I am not even clear why we care about waiting for an
already existing flush to be completed before using the
page to satisfy a read system call.
> Trond
>
>
>
> On Fri, 2009-05-29 at 11:55 -0400, Brian R Cowan wrote:
>
>> Been working this issue with Red hat, and didn't need to go to the list...
>> Well, now I do... You mention that "The main type of workload we're
>> targetting with this patch is the app that opens a file, writes < 4k and
>> then closes the file." Well, it appears that this issue also impacts
>> flushing pages from filesystem caches.
>>
>> The reason this came up in my environment is that our product's build
>> auditing gives the the filesystem cache an interesting workout. When
>> ClearCase audits a build, the build places data in a few places,
>> including:
>> 1) a build audit file that usually resides in /tmp. This build audit is
>> essentially a log of EVERY file open/read/write/delete/rename/etc. that
>> the programs called in the build script make in the clearcase "view"
>> you're building in. As a result, this file can get pretty large.

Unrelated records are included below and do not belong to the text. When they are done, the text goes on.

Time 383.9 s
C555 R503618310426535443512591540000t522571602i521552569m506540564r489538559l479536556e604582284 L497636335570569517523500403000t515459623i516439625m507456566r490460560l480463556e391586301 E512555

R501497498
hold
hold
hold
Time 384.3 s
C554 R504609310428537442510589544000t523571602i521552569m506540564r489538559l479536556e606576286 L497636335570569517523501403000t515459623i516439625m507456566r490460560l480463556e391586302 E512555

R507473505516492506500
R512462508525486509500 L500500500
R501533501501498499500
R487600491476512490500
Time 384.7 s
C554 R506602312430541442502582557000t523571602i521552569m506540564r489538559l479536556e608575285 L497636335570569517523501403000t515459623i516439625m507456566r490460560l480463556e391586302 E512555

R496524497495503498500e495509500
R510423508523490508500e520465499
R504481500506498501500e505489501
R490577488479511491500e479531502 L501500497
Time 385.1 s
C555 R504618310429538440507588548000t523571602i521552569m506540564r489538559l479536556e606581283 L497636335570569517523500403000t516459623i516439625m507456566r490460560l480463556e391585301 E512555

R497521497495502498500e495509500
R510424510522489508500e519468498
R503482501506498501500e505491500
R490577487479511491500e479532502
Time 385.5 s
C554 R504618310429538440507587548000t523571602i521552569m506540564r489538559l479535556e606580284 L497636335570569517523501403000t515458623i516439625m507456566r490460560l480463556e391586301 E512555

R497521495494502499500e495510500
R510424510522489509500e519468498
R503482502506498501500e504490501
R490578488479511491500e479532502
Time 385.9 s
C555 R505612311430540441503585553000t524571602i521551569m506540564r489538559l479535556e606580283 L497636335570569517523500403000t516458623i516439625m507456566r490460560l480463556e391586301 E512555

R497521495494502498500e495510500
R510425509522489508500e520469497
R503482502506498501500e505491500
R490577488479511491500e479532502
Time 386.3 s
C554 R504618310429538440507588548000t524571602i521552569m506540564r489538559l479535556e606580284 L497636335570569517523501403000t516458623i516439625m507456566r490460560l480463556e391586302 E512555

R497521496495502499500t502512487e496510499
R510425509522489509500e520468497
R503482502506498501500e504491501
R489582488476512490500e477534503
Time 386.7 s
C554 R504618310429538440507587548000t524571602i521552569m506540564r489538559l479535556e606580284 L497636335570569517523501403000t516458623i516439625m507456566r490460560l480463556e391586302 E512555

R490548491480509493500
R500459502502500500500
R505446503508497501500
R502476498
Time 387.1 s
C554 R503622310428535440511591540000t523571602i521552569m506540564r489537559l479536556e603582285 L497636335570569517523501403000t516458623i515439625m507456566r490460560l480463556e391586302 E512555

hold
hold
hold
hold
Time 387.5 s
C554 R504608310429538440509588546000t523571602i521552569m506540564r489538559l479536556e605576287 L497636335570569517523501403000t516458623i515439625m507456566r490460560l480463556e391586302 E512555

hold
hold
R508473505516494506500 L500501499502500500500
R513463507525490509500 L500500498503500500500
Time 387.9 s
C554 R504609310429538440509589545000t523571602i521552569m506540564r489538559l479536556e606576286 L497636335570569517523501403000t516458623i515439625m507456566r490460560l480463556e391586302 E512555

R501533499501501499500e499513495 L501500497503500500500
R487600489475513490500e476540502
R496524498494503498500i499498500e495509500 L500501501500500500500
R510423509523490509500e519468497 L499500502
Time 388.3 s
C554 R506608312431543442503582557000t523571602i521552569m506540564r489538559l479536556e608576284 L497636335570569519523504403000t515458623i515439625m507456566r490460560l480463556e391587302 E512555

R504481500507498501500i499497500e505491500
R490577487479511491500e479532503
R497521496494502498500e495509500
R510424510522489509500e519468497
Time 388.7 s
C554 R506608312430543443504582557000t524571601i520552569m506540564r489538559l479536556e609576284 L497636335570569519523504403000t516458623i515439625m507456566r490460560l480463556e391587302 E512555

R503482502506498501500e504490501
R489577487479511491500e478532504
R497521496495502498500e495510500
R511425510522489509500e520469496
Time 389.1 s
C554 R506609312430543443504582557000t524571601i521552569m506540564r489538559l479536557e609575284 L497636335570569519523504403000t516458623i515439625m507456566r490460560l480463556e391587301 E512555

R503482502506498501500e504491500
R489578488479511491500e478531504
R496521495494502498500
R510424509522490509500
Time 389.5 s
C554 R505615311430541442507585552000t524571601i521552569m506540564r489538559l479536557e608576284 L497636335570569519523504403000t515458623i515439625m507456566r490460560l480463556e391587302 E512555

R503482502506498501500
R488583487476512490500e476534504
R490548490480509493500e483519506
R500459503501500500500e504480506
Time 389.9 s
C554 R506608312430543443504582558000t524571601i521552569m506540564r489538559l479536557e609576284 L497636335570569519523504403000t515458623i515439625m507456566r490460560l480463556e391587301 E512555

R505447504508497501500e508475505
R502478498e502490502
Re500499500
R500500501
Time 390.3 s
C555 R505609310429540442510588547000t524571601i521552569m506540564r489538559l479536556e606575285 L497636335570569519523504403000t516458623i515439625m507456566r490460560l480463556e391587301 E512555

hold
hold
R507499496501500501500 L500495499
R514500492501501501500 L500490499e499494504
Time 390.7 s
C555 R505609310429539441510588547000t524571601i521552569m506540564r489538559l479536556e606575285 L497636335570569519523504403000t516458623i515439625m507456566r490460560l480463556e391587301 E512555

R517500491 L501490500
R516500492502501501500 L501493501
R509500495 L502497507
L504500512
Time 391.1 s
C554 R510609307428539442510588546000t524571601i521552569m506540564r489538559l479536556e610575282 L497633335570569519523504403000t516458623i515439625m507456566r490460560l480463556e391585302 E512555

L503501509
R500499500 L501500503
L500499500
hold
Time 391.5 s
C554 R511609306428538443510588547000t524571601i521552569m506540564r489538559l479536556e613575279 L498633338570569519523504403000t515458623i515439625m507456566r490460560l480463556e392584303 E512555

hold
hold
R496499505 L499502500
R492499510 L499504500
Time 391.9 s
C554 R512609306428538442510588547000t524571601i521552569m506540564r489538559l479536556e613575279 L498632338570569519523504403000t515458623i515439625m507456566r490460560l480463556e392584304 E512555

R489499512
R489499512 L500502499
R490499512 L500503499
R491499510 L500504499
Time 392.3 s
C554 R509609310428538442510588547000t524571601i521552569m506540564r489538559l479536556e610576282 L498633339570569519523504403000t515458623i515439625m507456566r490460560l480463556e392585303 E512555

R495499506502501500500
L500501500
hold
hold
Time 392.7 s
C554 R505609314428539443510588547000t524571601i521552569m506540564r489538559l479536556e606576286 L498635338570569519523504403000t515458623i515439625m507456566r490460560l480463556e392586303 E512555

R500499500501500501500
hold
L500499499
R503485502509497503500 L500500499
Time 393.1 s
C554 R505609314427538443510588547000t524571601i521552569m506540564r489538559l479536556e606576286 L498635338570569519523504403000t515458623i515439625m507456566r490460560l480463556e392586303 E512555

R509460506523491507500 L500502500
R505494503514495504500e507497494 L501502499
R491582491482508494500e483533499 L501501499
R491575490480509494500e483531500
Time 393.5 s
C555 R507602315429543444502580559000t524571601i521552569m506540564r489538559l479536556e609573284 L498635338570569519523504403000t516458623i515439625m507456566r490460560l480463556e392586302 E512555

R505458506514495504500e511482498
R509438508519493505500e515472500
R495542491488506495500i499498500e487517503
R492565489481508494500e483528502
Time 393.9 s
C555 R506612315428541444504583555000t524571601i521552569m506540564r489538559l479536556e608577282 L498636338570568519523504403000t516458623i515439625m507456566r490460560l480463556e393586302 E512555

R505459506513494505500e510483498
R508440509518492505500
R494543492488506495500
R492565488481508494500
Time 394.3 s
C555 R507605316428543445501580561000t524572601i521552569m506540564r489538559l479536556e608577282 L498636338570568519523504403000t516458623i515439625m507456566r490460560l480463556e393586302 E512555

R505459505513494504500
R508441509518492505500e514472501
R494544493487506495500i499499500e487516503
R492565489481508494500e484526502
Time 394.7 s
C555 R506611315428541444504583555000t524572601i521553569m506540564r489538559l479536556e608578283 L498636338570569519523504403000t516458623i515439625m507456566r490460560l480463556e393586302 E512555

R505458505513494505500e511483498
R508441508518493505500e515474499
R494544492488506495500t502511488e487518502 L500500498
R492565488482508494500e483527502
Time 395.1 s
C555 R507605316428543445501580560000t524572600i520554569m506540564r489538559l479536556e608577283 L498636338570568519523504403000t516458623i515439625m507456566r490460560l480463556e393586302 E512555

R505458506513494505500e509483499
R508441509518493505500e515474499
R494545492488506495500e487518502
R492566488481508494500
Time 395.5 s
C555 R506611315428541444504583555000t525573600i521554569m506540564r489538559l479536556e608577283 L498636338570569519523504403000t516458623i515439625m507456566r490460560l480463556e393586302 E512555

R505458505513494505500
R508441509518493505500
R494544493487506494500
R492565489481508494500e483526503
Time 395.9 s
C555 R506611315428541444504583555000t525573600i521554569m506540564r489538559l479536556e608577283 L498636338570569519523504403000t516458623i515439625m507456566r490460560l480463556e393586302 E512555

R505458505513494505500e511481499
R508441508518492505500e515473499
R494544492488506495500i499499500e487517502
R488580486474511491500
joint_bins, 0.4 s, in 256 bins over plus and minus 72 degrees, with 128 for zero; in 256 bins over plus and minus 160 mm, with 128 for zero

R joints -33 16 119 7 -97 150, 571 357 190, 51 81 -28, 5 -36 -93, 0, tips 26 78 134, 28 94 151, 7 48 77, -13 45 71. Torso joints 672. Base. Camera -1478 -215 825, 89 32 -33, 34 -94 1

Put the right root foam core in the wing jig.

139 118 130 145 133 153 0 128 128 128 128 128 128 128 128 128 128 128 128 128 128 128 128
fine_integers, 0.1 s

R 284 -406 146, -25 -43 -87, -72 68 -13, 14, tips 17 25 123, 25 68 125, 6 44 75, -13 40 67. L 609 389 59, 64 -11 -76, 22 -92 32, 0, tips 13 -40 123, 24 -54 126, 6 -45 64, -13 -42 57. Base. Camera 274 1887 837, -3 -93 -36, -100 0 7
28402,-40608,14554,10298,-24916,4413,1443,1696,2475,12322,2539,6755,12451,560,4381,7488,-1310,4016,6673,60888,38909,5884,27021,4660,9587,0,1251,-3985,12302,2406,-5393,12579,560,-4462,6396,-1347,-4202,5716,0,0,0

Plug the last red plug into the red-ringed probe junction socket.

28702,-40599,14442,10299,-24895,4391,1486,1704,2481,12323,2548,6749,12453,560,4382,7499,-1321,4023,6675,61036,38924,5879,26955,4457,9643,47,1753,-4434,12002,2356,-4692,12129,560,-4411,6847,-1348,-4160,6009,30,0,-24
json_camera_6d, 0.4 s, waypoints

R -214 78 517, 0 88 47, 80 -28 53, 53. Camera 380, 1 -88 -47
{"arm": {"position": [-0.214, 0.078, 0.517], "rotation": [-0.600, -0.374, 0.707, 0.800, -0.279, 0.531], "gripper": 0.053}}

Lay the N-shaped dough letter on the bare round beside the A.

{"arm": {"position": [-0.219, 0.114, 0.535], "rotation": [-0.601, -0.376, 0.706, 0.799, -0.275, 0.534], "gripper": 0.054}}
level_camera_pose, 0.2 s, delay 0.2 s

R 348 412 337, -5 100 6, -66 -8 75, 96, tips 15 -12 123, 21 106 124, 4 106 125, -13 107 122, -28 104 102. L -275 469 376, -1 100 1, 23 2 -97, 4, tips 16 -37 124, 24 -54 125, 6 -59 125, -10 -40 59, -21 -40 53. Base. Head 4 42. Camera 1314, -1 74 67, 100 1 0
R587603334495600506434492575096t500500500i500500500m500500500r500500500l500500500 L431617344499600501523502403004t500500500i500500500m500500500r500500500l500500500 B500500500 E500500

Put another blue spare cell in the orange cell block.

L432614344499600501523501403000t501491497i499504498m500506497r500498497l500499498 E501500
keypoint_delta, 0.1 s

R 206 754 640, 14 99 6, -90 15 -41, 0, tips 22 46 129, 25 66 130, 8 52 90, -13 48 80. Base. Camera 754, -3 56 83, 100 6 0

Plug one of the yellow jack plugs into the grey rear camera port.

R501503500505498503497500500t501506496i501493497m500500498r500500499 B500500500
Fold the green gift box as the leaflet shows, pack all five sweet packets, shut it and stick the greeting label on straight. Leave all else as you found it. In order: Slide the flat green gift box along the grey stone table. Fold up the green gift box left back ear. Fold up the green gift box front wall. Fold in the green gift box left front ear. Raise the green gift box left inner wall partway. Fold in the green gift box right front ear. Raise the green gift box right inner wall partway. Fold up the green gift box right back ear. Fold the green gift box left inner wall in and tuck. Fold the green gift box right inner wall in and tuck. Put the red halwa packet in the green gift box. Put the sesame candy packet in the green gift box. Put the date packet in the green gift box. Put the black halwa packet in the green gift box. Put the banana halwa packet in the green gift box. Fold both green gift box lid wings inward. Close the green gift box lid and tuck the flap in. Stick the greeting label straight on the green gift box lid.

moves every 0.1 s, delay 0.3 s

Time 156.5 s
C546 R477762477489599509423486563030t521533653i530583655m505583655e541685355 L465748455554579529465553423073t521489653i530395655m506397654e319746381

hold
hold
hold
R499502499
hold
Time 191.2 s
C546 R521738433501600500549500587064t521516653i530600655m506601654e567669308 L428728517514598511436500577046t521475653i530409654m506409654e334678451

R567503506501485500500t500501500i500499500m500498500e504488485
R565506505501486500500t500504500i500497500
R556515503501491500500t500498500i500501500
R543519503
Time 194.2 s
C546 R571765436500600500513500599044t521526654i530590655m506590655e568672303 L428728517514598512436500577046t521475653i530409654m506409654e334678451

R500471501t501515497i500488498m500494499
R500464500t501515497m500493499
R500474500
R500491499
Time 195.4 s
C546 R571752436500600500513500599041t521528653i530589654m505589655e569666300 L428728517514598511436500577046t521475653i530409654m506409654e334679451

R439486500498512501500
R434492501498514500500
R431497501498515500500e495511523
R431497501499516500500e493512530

>> 2) The build outputs themselves, which in this case are being written to a
>> remote storage location on a Linux or Solaris server, and
>> 3) a file called .cmake.state, which is a local cache that is written to
>> after the build script completes containing what is essentially a "Bill of
>> materials" for the files created during builds in this "view."
>>
>> We believe that the build audit file access is causing build output to get
>> flushed out of the filesystem cache. These flushes happen *in 4k chunks.*
>> This trips over this change since the cache pages appear to get flushed on
>> an individual basis.
>>
>> One note is that if the build outputs were going to a clearcase view
>> stored on an enterprise-level NAS device, there isn't as much of an issue
>> because many of these return from the stable write request as soon as the
>> data goes into the battery-backed memory disk cache on the NAS. However,
>> it really impacts writes to general-purpose OS's that follow Sun's lead in
>> how they handle "stable" writes. The truly annoying part about this rather
>> subtle change is that the NFS client is specifically ignoring the client
>> mount options since we cannot force the "async" mount option to turn off
>> this behavior.
>>
>> =================================================================
>> Brian Cowan
>> Advisory Software Engineer
>> ClearCase Customer Advocacy Group (CAG)
>> Rational Software
>> IBM Software Group
>> 81 Hartwell Ave
>> Lexington, MA
>>
>> Phone: 1.781.372.3580
>> Web: http://www.ibm.com/software/rational/support/
>>
>>
>> Please be sure to update your PMR using ESR at
>> http://www-306.ibm.com/software/support/probsub.html or cc all
>> correspondence to sw_support@us.ibm.com to be sure your PMR is updated in
>> case I am not available.
>>
>>
>>
>> From:
>> Trond Myklebust <trond.myklebust@fys.uio.no>
>> To:
>> Peter Staubach <staubach@redhat.com>
>> Cc:
>> Chuck Lever <chuck.lever@oracle.com>, Brian R Cowan/Cupertino/IBM@IBMUS,
>> linux-nfs@vger.kernel.org
>> Date:
>> 04/30/2009 05:23 PM
>> Subject:
>> Re: Read/Write NFS I/O performance degraded by FLUSH_STABLE page flushing
>> Sent by:
>> linux-nfs-owner@vger.kernel.org
>>
>>
>>
>> On Thu, 2009-04-30 at 16:41 -0400, Peter Staubach wrote:
>>
>>> Chuck Lever wrote:
>>>
>>>> On Apr 30, 2009, at 4:12 PM, Brian R Cowan wrote:
>>>>
>>>>>
>> http://git.kernel.org/?p=linux/kernel/git/torvalds/linux-2.6.git;a=commitdiff;h=ab0a3dbedc51037f3d2e22ef67717a987b3d15e2
>>
>>
>>> Actually, the "stable" part can be a killer. It depends upon
>>> why and when nfs_flush_inode() is invoked.
>>>
>>> I did quite a bit of work on this aspect of RHEL-5 and discovered
>>> that this particular code was leading to some serious slowdowns.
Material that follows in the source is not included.